An hour later, when I was all cried out, I slipped out of the room and was on my way to my room when I ran into Tabitha. She seemed so miserable it pulled me from my own dumps, and I actually tried being nice to her by striking up a friendly conversation about the Junior League, a frivolous topic that usually piqued her interest. But not tonight. She cut me off, shut me down.
My efforts to please others continued to go unnoticed. Why did I even bother? If I couldn’t even get a woman I disliked to notice me, had I hit bottom? When would I stop needing others’ approval? What would it take for me to feel like I’m enough just the way I am? Right as I was about to wallow in my own sense of failure, Tabitha offered me a tantalizing morsel.
“Your father’s moving his stuff into one of the guest rooms.” She pointed vaguely toward the west wing of the house.
I wondered what she had done to finally push Father to the point of leaving her. But why would he leave, instead of merely tossing her aside like he usually did with people who disappointed him?
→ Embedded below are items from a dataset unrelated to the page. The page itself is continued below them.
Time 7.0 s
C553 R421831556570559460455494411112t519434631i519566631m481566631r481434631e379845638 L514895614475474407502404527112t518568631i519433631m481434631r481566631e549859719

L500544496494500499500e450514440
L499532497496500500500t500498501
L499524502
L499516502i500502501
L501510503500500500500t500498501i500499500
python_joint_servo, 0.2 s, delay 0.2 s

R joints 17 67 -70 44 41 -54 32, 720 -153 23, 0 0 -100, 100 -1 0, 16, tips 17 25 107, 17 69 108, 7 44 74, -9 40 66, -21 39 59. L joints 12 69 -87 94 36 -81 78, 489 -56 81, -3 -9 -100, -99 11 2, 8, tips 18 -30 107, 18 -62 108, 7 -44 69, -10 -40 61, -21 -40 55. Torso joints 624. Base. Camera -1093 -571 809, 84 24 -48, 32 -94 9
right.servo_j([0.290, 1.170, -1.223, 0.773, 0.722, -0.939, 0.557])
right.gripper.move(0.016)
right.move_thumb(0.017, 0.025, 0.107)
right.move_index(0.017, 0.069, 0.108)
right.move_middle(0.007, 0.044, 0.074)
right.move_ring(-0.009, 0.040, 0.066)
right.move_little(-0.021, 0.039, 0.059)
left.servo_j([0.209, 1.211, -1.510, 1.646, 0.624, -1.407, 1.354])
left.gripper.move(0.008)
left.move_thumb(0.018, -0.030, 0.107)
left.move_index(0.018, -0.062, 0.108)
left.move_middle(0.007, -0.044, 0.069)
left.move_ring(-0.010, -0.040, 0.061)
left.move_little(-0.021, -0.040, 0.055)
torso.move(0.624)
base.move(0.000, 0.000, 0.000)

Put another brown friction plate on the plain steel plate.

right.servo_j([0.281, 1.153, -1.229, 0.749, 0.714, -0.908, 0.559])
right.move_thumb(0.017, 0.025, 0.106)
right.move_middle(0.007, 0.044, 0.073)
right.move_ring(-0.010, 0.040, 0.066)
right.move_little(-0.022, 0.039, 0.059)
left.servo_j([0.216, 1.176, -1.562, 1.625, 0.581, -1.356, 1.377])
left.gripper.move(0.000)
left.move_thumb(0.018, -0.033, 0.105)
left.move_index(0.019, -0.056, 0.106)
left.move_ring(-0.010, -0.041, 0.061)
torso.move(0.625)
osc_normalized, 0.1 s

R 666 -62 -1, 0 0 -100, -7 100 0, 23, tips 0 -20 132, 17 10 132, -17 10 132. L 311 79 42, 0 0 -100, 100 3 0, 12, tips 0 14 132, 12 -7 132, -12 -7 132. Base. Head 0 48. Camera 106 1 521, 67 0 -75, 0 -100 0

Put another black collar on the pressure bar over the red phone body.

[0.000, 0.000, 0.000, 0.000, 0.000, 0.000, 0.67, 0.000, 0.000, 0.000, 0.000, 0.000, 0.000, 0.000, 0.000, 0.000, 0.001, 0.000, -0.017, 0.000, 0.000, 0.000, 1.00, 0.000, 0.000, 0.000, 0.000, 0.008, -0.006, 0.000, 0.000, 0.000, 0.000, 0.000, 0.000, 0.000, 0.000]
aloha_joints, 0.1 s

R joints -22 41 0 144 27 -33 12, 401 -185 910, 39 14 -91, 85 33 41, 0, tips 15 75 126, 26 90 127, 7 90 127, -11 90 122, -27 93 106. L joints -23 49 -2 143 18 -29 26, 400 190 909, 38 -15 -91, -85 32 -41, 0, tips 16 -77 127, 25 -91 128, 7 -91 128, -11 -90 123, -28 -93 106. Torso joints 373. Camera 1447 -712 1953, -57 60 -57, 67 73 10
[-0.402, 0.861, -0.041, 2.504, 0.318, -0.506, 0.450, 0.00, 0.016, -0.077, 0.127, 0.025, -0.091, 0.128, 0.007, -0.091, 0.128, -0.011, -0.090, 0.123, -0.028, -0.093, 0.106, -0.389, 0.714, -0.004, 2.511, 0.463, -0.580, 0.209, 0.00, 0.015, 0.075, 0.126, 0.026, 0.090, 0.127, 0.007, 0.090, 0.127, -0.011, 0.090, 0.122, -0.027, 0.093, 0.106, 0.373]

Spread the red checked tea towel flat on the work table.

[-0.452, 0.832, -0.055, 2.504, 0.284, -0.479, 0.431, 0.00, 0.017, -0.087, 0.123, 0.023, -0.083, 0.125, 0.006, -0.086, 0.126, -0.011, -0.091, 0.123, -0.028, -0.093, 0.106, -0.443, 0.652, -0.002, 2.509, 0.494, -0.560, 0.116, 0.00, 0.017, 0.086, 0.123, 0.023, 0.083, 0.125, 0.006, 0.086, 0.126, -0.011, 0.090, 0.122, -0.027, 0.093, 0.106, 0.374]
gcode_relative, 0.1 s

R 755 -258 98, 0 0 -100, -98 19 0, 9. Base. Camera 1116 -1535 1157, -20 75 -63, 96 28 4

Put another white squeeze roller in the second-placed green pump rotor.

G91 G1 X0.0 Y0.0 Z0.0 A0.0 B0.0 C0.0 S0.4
Tabitha was teary eyed but sounded more resolved than I had ever heard, and I noticed a new sense of determination about her.
I wondered if I h
ad misjudged her all these years. I loved Father, but even I could admit that he could be a bit of a chauvinist pig. I was making so much about being an adult, a grown woman, but wasn’t part of that stepping out from under Father’s shadow, being my own person and not just one of Father’s lackeys? If I tried to step outside of myself and look at this objectively, didn’t I have to acknowledge that Father had never seemed entirely kind or charitable to Tabitha? In fact, it was almost as though he had pitted her and Ash against each other in competition—for attention, affection, and just plain one-upmanship—for his own amusement. I could never stand the men who enjoyed dog fights, and I could see now that Father must have been a bastard to live with.
That summer I had been spying non-stop, not just on Ash and her ilk, but on Tabitha and Father, too. Their arguments were vociferous but never logical. I could never grasp what it was they were arguing about. “What happened?” I prodded, sure that Tabitha wouldn’t tell me a thing.
“Megan, I’m not sure I could explain to you what’s going on. More importantly, I think it’s best you not know. Do know I’m not going anywhere.”
What the hell? I was flummoxed by an admission that whatever had transpired was so complex it must be kept secret.
“Is Father leaving?”
“No. Nobody is going anywhere. Now I need to go speak with Ashley.”
Of course she did. I’d noticed that Tabitha preferred to wait until I left before she joined Ash by the pool, bringing her cocktails and drugstore paperbacks like one of her flunky followers. It sickened me to see everyone so excited by Ash, even our parents. But then again, why wouldn’t Tabitha, a woman Ash’s age, want to hang out with Ash and her friends just as much as I did? There was something intoxicating about their endless party world. No doubt Tabitha gleaned from those meandering days that she had married too young, had given up too much of herself, had traded in the fun life for a man who was relatively distant, for life with a family that couldn’t ever allow for the fun in dysfunctional. Maybe now she was going to have her quarter-life crisis and divorce Father.